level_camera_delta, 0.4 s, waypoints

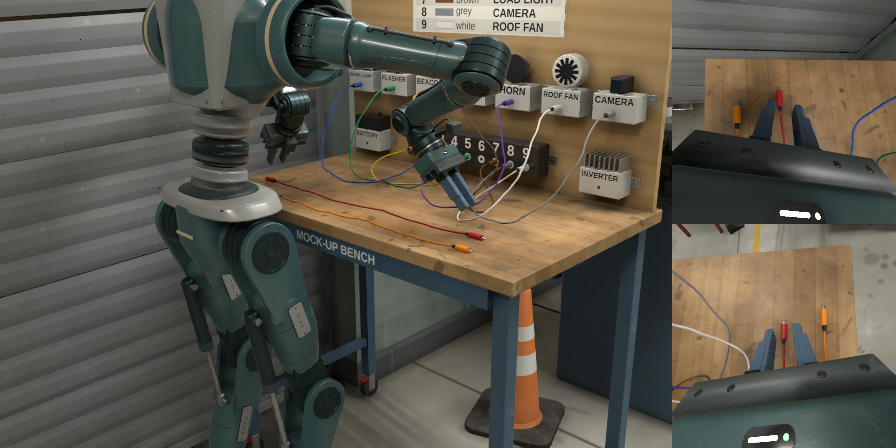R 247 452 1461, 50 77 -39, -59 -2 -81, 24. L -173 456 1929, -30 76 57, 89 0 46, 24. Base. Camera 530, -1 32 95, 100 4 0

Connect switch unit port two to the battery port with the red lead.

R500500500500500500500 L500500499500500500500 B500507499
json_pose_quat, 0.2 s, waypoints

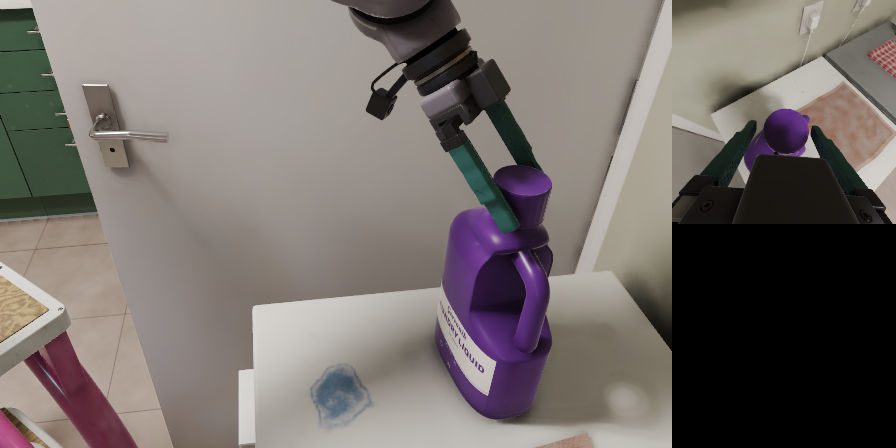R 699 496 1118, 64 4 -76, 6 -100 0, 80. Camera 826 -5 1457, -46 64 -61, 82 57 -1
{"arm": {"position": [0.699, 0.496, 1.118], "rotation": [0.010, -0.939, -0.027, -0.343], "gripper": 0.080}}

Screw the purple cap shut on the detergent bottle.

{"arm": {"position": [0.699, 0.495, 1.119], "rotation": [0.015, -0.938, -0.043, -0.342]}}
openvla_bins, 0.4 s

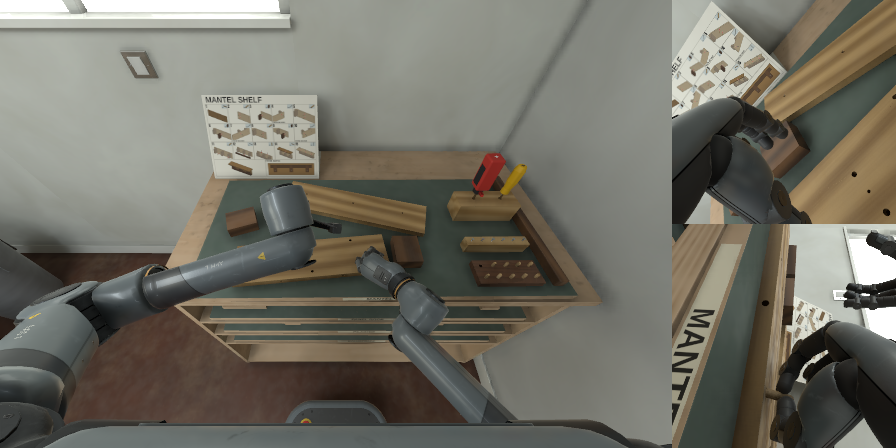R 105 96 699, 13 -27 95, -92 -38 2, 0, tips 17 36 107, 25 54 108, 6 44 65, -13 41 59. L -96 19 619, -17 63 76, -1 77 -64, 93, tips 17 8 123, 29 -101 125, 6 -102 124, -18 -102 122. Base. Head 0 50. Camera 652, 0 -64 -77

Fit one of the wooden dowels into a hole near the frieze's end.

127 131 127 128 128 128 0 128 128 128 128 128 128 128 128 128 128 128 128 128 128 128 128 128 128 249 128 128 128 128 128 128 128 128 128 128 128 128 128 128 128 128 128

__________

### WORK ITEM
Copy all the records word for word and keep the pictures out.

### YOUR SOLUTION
level_camera_delta, 0.4 s, waypoints

R 247 452 1461, 50 77 -39, -59 -2 -81, 24. L -173 456 1929, -30 76 57, 89 0 46, 24. Base. Camera 530, -1 32 95, 100 4 0

Connect switch unit port two to the battery port with the red lead.

R500500500500500500500 L500500499500500500500 B500507499
json_pose_quat, 0.2 s, waypoints

R 699 496 1118, 64 4 -76, 6 -100 0, 80. Camera 826 -5 1457, -46 64 -61, 82 57 -1
{"arm": {"position": [0.699, 0.496, 1.118], "rotation": [0.010, -0.939, -0.027, -0.343], "gripper": 0.080}}

Screw the purple cap shut on the detergent bottle.

{"arm": {"position": [0.699, 0.495, 1.119], "rotation": [0.015, -0.938, -0.043, -0.342]}}
openvla_bins, 0.4 s

R 105 96 699, 13 -27 95, -92 -38 2, 0, tips 17 36 107, 25 54 108, 6 44 65, -13 41 59. L -96 19 619, -17 63 76, -1 77 -64, 93, tips 17 8 123, 29 -101 125, 6 -102 124, -18 -102 122. Base. Head 0 50. Camera 652, 0 -64 -77

Fit one of the wooden dowels into a hole near the frieze's end.

127 131 127 128 128 128 0 128 128 128 128 128 128 128 128 128 128 128 128 128 128 128 128 128 128 249 128 128 128 128 128 128 128 128 128 128 128 128 128 128 128 128 128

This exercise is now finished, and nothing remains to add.